The xanthine content and uric acid content of these samples were measured, and the results shown in table 5 were obtained. The xanthine oxidase activity values of the purine body reducing agent for food use are measured according to the above-described method.

TABLE 5

TABLE 5

As is clear from Table 5, in the samples prepared by adding the purine-body reducing agent having a xanthine oxidase activity value in examples 13 to 15, xanthine was reduced, and uric acid was produced. Further, from the results of examples 1 to 4 shown in Table 1, it was found that uric acid was produced to contribute to the improvement of flavor stability of beer.

Claims (9)

1. A processed food comprising uric acid, wherein the content (X) of uric acid is 0.001 mu g/g or more.

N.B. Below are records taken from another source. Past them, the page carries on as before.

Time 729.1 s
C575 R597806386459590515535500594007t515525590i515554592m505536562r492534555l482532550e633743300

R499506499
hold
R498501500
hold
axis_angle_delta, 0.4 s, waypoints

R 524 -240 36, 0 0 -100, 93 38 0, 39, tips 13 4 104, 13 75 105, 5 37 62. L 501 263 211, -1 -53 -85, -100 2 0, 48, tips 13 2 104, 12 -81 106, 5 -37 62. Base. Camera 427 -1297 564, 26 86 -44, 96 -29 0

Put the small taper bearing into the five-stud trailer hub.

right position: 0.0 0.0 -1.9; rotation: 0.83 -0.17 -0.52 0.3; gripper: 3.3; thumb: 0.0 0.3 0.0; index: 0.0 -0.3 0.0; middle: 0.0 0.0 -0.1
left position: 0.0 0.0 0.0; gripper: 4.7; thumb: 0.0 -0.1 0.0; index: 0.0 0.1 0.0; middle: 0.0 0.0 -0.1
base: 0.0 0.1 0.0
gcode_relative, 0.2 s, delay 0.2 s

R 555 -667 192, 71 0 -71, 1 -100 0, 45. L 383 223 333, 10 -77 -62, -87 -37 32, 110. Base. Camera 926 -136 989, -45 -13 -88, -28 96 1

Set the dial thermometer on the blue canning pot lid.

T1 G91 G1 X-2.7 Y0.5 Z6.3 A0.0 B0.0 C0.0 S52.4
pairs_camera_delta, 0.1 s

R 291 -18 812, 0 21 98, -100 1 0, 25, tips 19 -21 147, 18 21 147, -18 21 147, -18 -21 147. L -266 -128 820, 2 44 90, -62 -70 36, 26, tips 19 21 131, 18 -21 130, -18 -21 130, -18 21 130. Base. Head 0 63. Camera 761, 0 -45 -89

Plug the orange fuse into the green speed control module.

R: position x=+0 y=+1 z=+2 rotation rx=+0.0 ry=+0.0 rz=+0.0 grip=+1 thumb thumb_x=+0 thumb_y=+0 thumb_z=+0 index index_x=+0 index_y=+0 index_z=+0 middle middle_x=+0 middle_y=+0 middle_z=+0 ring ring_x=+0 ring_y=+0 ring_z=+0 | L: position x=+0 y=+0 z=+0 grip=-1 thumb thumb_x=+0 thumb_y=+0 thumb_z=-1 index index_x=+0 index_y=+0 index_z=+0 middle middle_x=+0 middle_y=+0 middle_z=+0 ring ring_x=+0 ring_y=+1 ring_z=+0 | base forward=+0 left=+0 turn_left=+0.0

2. The processed food according to claim 1, wherein the content (Y) of the purine body is 1000 μg/g or less.

3. The processed food according to claim 1 or 2, wherein the ratio of the content of uric acid (X) (unit: μg/g) to the content of purine body (Y) (unit: μg/g), i.e., (X)/(Y), is 0.00001 or more.

4. A processed food according to any one of claims 1 to 3, wherein the processed food is processed food belonging to the middle classification 72 to 76, based on the japanese standard commodity classification revised in the year 2 (1990) 6, except ice belonging to the middle classification 76 and cigarettes manufactured.

5. The processed food according to any one of claims 1 to 4, wherein the processed food is a beer-flavored beverage.

6. The processed food according to any one of claims 1 to 5, which has xanthine oxidase activity.

7. The processed food according to any one of claims 1 to 5, which contains a protein having xanthine oxidase activity.

8. A method for producing the processed food according to any one of claims 1 to 7, comprising a step of adjusting the content (X) of uric acid.

9. A method for stabilizing the characteristics of a processed food, characterized by preparing a processed food having a uric acid content (X) adjusted to 0.001 [ mu ] g/g or more.